Be a Heart Ask, Not Just a Smart Ask

If you read last week’s post, you may recall that I am just back from an (extraordinary) Core Partnership course with Alison Armstrong.   

One of the key elements of the course was working on how we ask one another for something: Is our ‘ask’ clear? Does it include enough information? Does it leave room for the hearer to ask clarifying questions, or choose to participate in all or part of our request? Etc.

Most importantly, however, we worked on asking from our ‘best self’: Not our entitled self, or our frustrated self, or our self who might be operating from deprivation or manipulation. 

This is harder than you might think.

As I practiced, the distinction I found most helpful was: am I being a heart ask—am I asking based on a need that will allow me to do my best work? Or am I making a smart ask—thinking through what might be most persuasive or compelling to my listener and then using that information to swing things my way?

Here’s an example:

Suppose you want to go in and ask your boss for a raise. Now if you are only making a smart ask, you will think through everything from how things have been going for the company as a whole, to when does his or her blood sugar tend to be low?

These questions are smart. They are part of a “smart ask.”

They are not part of a heart ask, however.

Your heart-ask question—to yourself—needs to be, “What will having this need met allow me to do, or be, at work that I cannot currently do or be?”

Now the answer to this might be anything from, “It will provide me with enough financial wiggle room to give my kid trombone lessons,” to, “It will allow me to go on vacation rather than stay-cation.” 

The point is, it is not an ask based on, “I want a raise because I make less than so-and-so,” or “Because I work harder than so-and-so.”  Rather, it is rooted in a desire to bring your best, most competent, most focused, most complete self to the work you do.

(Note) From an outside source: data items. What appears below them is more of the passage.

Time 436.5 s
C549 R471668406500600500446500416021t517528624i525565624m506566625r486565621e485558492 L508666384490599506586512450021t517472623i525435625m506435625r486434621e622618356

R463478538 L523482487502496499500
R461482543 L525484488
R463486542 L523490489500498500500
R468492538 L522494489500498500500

And that’s the person your boss wants at the office every day.

For more on how manipulation, ultimately, does not serve you, here’s “Beware the Sixth Sense”.

P.S. If you’re wondering about the photo for this Wow, it was taken when we were clearing a bunch of kooky stuff out of my mother’s apartment. To me, the juxtaposition of my darling dog with that nutty helmet was the epitome of the juxtaposition between the heart ask and the smart ask.